Like a lot of policy disputes in Washington, you can find clarity on these issues by digging into actual real-world examples of how these policies play out. California has had a paid family leave law in place for about a decade, and Connecticut has had paid sick days for several years. And by all accounts, both policies are working out just fine for everyone involved.
Let's look at California. In 2004, the state amended its disability program to provide up to six weeks of paid leave to care for a newborn, an adopted child, or a sick family member, with the pay during leave replacing 55 percent of the previous wage. The program is bankrolled by a payroll tax that falls solely on employees. (The bill in Congress that would provide a similar system at the national level is a bit different — it would be paid for by fees leveled jointly on employers and employees, and would replace wages up to 66 percent of their normal level.)
Critics in California initially seized on the same gripes we're hearing nationally now. But a survey of the state in 2009 and 2010 — several years after the paid leave policy had been implemented — found that 93 percent of employers reported either no noticeable effect or a positive effect on employee turnover, 88.5 percent reported the same for productivity, and 91 percent reported the same on profitability and performance. The benefits of the program for workers — in terms of income replacement, satisfaction with the leave, and other factors — were particularly striking for Californians in lower-quality jobs.
In Connecticut, meanwhile, a law enacted in 2012 mandates that businesses with 50 or more workers allow their employees to earn up to five days of paid sick leave per year. (The national proposal for paid sick days would work the same way, allowing employees at any firm with 15 or more workers to earn seven paid sick days a year, paid for by the employer.) A 2013 survey found that 47 percent of employers reported no increase in business costs, while another 30 percent reported modest increases of 2 percent or less. A third of businesses reported boosts to company morale. And a year after the program's implementation, well over two-thirds of Connecticut employers said they were "somewhat" or "very" supportive of the program.
So why is it that conservatives and business interests howl about paid and family leave policies before they're enacted, and then mostly accept them — and even grow to like them — once they're put in place?
"People don't really consider what the additional economic benefits are going to be," said Alexandra Mitukiewicz, a research associate at the Washington Center for Equitable Growth. "The fact that it's going to reduce turnover, increase worker productivity, allow workers to maintain more labor force attachment, and increase labor force participation. I think those kinds of hidden benefits and long-term benefits are not really brought into the argument. Even though a handful of research studies have found these benefits."

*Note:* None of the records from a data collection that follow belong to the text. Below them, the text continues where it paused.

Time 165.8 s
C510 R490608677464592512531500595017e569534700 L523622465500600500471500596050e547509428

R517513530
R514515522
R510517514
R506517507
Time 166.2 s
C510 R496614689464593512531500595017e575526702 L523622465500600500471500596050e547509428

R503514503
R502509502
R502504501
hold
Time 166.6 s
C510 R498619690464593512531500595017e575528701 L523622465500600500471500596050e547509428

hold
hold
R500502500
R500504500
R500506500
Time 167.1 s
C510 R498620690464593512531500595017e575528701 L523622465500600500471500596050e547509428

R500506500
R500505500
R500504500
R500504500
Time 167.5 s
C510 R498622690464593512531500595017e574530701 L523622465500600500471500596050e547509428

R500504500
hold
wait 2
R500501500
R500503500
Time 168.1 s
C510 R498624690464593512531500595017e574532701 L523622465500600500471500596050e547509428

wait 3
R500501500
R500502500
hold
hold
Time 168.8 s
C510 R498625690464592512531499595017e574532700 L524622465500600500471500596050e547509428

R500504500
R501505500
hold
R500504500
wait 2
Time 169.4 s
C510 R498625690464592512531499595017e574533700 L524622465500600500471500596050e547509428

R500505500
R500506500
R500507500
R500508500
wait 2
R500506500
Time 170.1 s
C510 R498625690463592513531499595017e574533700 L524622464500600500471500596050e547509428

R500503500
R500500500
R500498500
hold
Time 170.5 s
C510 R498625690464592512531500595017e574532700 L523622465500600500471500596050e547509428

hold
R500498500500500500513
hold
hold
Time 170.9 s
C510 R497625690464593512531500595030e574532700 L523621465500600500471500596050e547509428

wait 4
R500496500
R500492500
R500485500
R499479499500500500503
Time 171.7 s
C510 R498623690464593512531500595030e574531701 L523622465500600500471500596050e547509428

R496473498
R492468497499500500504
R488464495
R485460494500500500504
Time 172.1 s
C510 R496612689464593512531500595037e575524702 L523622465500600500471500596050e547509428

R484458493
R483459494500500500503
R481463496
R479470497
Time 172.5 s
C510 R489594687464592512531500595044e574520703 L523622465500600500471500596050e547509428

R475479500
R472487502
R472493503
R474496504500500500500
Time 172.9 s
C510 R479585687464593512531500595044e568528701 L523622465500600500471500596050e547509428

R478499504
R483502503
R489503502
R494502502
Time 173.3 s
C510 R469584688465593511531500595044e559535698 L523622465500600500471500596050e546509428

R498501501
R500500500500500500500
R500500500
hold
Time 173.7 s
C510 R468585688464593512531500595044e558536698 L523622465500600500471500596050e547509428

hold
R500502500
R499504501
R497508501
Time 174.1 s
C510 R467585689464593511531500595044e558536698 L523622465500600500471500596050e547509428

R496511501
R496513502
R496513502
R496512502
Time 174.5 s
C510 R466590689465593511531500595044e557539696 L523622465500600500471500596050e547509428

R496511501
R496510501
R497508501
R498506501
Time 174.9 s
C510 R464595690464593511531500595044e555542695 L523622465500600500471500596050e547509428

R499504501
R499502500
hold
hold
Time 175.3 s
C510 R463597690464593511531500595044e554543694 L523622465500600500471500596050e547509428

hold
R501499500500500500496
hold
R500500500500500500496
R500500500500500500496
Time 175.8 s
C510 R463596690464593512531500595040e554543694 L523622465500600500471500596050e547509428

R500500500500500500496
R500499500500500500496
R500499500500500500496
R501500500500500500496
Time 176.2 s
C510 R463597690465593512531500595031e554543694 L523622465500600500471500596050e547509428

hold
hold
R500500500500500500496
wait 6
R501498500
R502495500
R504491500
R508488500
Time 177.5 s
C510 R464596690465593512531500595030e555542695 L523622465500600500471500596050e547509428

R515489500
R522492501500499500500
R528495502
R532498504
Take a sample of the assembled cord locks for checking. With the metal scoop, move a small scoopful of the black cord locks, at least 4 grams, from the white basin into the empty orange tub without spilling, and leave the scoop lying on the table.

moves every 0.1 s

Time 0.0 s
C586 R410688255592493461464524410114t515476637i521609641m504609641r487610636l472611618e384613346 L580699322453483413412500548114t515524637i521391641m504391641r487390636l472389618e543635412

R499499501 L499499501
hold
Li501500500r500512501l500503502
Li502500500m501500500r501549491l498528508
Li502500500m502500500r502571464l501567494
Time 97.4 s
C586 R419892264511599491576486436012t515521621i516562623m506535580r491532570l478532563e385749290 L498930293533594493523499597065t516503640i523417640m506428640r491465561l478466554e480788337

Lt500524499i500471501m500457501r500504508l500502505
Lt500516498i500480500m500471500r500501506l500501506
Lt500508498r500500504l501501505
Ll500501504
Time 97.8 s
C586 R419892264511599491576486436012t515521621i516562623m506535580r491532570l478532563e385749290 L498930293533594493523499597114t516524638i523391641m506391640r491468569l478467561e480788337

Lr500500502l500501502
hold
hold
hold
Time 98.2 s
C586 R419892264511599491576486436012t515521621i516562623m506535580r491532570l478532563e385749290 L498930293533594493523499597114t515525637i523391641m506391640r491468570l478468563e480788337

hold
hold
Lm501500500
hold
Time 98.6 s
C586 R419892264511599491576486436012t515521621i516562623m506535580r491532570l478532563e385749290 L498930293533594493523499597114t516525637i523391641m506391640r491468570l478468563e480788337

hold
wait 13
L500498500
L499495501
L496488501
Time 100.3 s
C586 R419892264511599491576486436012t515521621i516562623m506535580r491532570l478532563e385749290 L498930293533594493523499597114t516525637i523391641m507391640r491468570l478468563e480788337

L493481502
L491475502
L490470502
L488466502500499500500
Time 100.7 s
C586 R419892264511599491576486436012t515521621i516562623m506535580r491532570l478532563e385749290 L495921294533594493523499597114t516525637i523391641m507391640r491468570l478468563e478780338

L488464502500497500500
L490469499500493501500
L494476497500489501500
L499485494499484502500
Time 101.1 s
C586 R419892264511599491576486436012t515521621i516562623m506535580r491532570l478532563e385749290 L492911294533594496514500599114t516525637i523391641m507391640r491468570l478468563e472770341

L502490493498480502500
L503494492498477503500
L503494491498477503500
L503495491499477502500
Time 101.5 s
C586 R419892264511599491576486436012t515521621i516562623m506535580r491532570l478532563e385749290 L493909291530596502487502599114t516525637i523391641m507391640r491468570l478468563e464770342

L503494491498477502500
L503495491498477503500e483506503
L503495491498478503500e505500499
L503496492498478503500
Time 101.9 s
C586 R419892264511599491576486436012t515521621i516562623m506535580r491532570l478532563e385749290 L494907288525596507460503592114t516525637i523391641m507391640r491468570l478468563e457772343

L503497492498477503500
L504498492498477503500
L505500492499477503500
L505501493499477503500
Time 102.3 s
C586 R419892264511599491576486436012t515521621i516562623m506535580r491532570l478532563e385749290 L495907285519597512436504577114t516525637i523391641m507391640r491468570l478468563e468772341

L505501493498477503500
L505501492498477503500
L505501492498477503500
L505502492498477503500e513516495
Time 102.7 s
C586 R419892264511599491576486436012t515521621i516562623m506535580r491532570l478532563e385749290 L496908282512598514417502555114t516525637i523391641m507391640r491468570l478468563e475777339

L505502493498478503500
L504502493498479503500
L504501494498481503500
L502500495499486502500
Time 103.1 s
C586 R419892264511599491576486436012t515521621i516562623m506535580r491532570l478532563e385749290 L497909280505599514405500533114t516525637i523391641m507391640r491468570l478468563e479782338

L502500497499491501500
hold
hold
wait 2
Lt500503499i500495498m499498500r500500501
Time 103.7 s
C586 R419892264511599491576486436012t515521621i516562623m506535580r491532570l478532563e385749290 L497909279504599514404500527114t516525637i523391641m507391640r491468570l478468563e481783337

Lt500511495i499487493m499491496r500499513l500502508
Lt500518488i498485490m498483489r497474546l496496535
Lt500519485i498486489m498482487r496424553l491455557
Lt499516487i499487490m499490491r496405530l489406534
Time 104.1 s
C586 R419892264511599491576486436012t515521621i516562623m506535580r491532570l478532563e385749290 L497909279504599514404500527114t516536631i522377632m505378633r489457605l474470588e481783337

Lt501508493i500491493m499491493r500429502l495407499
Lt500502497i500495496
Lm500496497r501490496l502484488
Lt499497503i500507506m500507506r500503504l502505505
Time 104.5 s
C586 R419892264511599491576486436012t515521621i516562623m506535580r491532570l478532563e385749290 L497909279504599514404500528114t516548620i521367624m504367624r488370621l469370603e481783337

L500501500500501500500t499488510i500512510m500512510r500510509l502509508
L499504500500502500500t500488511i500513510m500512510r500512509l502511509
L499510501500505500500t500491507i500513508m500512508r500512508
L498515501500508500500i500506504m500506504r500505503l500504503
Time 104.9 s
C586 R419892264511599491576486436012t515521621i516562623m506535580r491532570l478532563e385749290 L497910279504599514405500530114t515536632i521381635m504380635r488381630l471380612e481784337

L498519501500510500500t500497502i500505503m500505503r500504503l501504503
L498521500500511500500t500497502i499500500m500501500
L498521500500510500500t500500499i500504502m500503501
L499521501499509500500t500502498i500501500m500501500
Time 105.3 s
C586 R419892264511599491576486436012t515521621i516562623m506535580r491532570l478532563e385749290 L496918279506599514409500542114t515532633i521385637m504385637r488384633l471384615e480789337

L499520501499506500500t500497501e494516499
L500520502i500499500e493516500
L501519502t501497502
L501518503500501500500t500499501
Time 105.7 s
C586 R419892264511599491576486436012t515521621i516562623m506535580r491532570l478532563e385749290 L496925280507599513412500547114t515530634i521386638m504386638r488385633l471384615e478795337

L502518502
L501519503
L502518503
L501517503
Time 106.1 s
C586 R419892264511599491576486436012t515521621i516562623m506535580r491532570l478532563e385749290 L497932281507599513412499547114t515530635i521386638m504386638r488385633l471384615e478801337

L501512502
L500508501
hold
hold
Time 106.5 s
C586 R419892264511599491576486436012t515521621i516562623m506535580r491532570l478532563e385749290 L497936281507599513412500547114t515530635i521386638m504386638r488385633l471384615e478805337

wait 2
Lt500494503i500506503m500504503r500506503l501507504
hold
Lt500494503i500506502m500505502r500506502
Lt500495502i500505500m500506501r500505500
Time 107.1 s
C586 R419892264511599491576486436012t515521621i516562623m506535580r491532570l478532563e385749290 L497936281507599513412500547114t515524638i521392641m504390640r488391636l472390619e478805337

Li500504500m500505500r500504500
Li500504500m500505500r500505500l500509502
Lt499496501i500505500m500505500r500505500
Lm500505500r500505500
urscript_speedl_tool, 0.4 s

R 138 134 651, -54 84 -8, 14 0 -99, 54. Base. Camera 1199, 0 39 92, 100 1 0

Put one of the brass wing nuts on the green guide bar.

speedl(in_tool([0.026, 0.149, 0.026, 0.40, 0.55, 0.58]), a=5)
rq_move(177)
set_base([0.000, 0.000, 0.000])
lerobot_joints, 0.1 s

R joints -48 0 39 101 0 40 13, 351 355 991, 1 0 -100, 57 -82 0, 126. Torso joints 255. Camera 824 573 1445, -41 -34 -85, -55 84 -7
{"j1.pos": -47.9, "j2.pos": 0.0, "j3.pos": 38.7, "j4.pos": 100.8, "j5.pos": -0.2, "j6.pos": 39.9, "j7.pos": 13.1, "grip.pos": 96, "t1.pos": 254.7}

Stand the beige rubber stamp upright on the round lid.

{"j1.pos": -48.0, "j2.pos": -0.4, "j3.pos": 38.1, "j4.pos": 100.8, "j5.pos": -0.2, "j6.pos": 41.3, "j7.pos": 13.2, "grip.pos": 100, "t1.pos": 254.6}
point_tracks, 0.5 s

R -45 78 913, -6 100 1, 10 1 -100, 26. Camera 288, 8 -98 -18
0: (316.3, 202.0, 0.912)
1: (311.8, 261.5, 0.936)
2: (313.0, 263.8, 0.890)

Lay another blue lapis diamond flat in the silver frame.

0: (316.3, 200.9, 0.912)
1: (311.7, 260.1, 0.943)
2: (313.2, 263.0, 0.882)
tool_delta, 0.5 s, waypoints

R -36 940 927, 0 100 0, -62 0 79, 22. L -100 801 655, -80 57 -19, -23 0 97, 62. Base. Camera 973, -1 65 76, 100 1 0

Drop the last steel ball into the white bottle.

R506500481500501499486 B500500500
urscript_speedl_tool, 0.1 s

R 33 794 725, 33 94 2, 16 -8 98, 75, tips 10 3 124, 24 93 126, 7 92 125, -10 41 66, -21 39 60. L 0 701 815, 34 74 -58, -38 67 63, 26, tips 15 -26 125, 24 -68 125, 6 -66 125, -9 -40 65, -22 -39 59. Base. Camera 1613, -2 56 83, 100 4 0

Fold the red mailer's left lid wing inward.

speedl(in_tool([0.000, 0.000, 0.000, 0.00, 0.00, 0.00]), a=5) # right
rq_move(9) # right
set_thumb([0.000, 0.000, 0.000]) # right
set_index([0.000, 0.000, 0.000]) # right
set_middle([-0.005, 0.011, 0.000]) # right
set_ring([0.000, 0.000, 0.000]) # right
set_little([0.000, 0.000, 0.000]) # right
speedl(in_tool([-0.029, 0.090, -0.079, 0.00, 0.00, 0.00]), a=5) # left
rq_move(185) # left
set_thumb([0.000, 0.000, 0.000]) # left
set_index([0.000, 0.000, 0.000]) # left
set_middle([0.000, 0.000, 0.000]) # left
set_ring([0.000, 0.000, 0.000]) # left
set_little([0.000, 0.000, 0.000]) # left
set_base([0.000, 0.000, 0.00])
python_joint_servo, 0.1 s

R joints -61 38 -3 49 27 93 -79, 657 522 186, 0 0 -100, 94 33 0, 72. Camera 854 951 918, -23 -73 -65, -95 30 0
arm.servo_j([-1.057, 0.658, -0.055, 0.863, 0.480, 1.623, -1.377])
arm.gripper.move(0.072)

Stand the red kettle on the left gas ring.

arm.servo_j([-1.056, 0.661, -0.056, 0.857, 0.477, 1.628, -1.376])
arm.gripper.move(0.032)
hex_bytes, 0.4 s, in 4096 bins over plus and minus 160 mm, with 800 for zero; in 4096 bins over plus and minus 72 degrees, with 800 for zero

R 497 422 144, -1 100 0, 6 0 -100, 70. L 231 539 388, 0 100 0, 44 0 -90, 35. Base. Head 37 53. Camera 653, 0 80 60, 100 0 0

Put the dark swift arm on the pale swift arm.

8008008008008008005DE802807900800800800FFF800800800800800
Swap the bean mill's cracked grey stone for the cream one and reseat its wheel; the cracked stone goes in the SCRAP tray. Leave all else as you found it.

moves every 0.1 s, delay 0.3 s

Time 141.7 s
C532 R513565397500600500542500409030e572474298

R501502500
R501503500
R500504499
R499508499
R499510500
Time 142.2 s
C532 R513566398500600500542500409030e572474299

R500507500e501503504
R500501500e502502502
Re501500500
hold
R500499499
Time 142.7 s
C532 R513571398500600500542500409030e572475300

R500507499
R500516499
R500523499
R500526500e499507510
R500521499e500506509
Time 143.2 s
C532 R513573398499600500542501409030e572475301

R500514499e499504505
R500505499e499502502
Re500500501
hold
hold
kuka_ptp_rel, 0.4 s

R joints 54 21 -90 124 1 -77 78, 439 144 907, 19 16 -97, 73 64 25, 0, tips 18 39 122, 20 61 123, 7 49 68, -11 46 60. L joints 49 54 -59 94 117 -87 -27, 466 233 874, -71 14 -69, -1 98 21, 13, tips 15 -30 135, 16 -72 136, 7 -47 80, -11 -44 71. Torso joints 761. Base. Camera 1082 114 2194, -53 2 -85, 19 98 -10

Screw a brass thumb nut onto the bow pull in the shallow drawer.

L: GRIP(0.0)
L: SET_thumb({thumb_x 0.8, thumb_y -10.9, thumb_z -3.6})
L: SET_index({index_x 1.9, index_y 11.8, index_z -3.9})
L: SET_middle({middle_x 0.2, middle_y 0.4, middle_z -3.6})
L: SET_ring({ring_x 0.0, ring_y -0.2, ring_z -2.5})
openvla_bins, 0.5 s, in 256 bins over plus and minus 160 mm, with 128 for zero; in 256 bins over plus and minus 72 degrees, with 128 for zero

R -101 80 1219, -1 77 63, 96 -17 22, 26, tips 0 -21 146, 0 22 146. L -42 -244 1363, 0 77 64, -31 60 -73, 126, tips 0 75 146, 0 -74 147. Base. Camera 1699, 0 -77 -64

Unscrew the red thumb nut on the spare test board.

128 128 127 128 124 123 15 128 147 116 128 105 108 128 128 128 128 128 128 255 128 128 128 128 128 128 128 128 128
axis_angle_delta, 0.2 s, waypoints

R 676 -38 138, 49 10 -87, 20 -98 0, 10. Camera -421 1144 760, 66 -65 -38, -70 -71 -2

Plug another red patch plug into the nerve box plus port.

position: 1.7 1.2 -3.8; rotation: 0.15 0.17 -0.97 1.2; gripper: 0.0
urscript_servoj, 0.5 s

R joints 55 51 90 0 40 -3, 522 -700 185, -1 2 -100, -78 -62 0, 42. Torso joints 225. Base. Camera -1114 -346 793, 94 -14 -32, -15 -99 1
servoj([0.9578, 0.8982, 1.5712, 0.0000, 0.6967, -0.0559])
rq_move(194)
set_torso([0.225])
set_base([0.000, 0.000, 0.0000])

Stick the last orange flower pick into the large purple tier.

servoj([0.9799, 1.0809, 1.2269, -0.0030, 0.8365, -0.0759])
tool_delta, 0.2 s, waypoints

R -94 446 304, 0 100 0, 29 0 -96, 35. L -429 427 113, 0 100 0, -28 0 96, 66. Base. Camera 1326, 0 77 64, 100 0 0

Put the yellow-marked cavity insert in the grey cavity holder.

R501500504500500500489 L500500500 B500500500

The complexity of the economy — and all the ways policy interventions can have unforeseen consequences — is usually held up as a reason to avoid interventions like this. But that complexity is also why the "just so" stories about how efforts to make our economy more humane will just kill jobs are so often wrong. Robust sick and family leave is not only the right thing to do for Americans — it has clear economic benefits to employees and employers alike.